赵孟頫的年代距离现今比楷书其他三大家要近得多,他存世的书法真迹也要丰富得多。对于学书者来说,这无疑是最优渥的条件。“颜真卿的字稍微写得胖一点就会显得笨拙,欧阳询的字严整,一笔稍错,整个字都没法看了。赵孟頫的字最活泼,也是楷书四大家中最难学的,但学习赵孟頫的好处在于,他是王羲之、王献之书法精髓的集大成者,在我们现在无法看到‘二王’书法真迹的条件下,人们不妨从赵孟頫学‘二王’得到一些借鉴。”王连起说。
作为宋朝宗室成员,赵孟頫最早学习书法的对象是宋太祖赵匡胤。之后他开始学习魏晋,在他的作品中,巧妙汲取精华的灵气已表现得十分明显。赵孟頫有幅《玄妙观重修三门记卷》,是他早期的作品,能看出明显的魏碑风格,横以方头起笔,以如利斧般锋利的捺来收笔,但他同时也摒弃了魏碑中常见的刀痕气,用自身流利婉转的运笔风格化解了魏碑中的生硬刻板。
赵孟頫学“二王”所下工夫最深,尤其是王羲之的《兰亭序》和王献之的《洛神赋》。凡有《兰亭》,他几乎都认真鉴别、品评、题跋,而心摹手追的临写更是数量惊人。仇远曾说:“余见子昂临《临河序》,何啻数百本,无一不咄咄逼真。”对王献之的《洛神赋》,他也是认真研习,反复临摹。《洛神赋》十三行墨迹,当时就收在他的手上,距他离世还不到一个月时,他甚至又为此帖作了长跋。赵孟頫认为《兰亭序》是魏晋书法的“新体之祖”,他在反复用功之后,得益颇多,也因此被世人评为“超宋迈唐,直接右军”。
赵孟頫在四十五六岁之际,终于形成了以“二王”为风范而又有自己鲜明特色的“赵体”。此次故宫“石渠宝笈”特展中展出的他的两幅作品,均是创作于他在50岁左右的书法巅峰时期。
首先是《行书洛神赋卷》。这幅作品设置在特展第一期的主展厅“皇室密赏”厅内,穿过排队观看《清明上河图》的密集人流,一直走到武英殿正殿的尽头便是。一眼看上去,光洁的纸面如当代作品一样仅是微微泛黄,可以想见后世的收藏者对其珍视的程度。

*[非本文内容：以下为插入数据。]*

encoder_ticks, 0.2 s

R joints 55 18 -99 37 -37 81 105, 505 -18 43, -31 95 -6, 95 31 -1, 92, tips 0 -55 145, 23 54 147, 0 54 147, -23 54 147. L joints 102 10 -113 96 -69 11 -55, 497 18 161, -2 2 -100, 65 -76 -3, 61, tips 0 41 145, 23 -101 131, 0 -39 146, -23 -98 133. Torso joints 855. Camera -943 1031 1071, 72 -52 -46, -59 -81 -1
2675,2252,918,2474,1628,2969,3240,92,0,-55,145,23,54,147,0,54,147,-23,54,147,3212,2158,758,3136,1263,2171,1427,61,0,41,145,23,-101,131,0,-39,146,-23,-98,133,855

说实话,之前我对赵孟頫的书法并不十分感冒。小时候练过颜真卿的《多宝塔》和魏碑《张猛龙碑》,作为一个驽钝的初学者,这段书法体验让我一直认为雄壮和坚硬才是书法的本色,显然,赵孟頫并不具备这些直愣的特点,甚至可以说他是在有意避免形成那种笨拙的局面。法帖的魅力大,的确如王连起所说。赵孟頫的真迹让我从小学习碑帖的一个疑问得到了释怀:以前我总在狐疑,即使是相当成熟的颜真卿,也会有些许字迹在结体上显得别扭,这是每个书法家都不可避免的问题吗?而这一点,在成熟时期的赵孟頫身上荡然无存,无论是不是因为颜真卿的碑刻走了形,但看赵孟頫的真迹,仔细端详每一个字都觉得毫无破绽。无论是结体还是行笔路线,都灵活而匀称,所谓筋骨,其实也并非粗壮才能体现,赵孟頫百炼钢化绕指柔般的笔法同样力道十足。
此次特展还有一幅《行书千字文》精品,先由楷书著,逐渐舒展为行书,也是赵孟頫的一幅得意之作。赵孟頫对元朝书坛的行书改革颇为用心。王连起说,元人书直接宋人,沿袭了宋“尚意”和“师法不古”的弊端,“尚意”的结果是使世人只擅长行书而不能工工整整地写正楷,“师法不古”又使得行书的笔法大坏,“很多人的字躁露怒张,形同恶札”。有感于此,赵孟頫才以复古为号召,提倡师法魏晋,来扭转这种流弊。由于赵孟頫书法艺术的全面和地位的崇高,他所倡导的审美情趣在元代产生了巨大的影响和号召力。